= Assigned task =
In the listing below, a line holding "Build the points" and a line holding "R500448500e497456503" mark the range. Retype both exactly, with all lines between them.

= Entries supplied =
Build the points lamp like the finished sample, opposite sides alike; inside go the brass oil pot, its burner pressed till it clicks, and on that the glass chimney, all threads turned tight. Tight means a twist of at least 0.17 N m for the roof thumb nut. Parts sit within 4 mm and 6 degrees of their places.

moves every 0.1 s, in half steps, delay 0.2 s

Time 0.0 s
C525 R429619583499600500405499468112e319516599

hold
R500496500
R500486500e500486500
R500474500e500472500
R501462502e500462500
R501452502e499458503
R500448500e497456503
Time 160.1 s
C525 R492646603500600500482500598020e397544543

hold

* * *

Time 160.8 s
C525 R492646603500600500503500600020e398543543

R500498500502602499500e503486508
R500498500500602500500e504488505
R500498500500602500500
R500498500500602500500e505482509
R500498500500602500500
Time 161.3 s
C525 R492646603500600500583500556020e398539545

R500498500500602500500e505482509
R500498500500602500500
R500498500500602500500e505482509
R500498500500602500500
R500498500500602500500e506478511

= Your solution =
Build the points lamp like the finished sample, opposite sides alike; inside go the brass oil pot, its burner pressed till it clicks, and on that the glass chimney, all threads turned tight. Tight means a twist of at least 0.17 N m for the roof thumb nut. Parts sit within 4 mm and 6 degrees of their places.

moves every 0.1 s, in half steps, delay 0.2 s

Time 0.0 s
C525 R429619583499600500405499468112e319516599

hold
R500496500
R500486500e500486500
R500474500e500472500
R501462502e500462500
R501452502e499458503
R500448500e497456503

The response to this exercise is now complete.